Robin Cook announces climate change challenge fund

British companies are being invited to contribute to the Climate Change Challenge Fund, a new initiative designed to make use of British expertise in clean technologies and renewable energies.


In announcing the joint DETR/Foreign Office initiative at the ERM Environment Forum, ‘Britain and the Global Environment’, Foreign Secretary Robin Cook said the fund would be used to help developing countries to build up their capacity to combine healthy growth with low emissions of greenhouse gases.

“To start it off the Foreign Office is putting half a million pounds into the fund,” Robin Cook told an audience of 250 business leaders and environmentalists. “We hope that British companies with an interest in energy and the environment will at least match this sum.”

Cook called for “models of economic development that are also environmentally sustainable.” Water resources, fish stocks, declining forests and the ozone layer were all issues that had to be addressed.

British Overseas Territories under threat included the British Antarctic Territory – “a barometer for climate change and atmospheric pollution” – The Pitcairns, home of the world’s best preserved coral atoll, and the Falklands where 22 species of whales and dolphins have been recorded.

“We will shortly be publishing a White Paper on Overseas Territories,” said Cook. “Our aims are to build sustainability and proper resource management into their economies, to protect their fragile eco-systems from further degradation, and to find viable alternatives to the depletion of scarce resources.”

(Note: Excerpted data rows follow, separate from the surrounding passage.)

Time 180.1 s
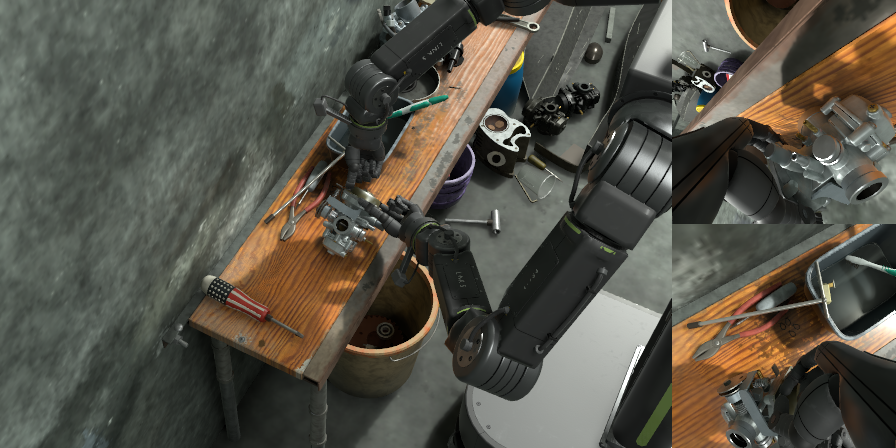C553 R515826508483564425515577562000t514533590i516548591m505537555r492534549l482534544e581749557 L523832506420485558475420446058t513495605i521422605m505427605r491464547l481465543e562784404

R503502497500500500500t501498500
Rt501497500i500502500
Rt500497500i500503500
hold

The Foreign Secretary also used the event to announce proposals for a new British-German forum on the environment. With his opposite number in Germany, Josschka Fischer, Mr Cook is proposing a forum “to bring together not just our governments but our non-governmental organisations and our businesses as well, to look at some of the strategic problems we face on the environment.”

Leading institutions and the European Union itself should continue to play their part in the cause of environmental protection, he said. “All institutions, from the European Union to the United Nations, should not only conduct full assessments of the impact of their activities on the environment, but open up their working in ways that are now the norm for international treaties on the environment.”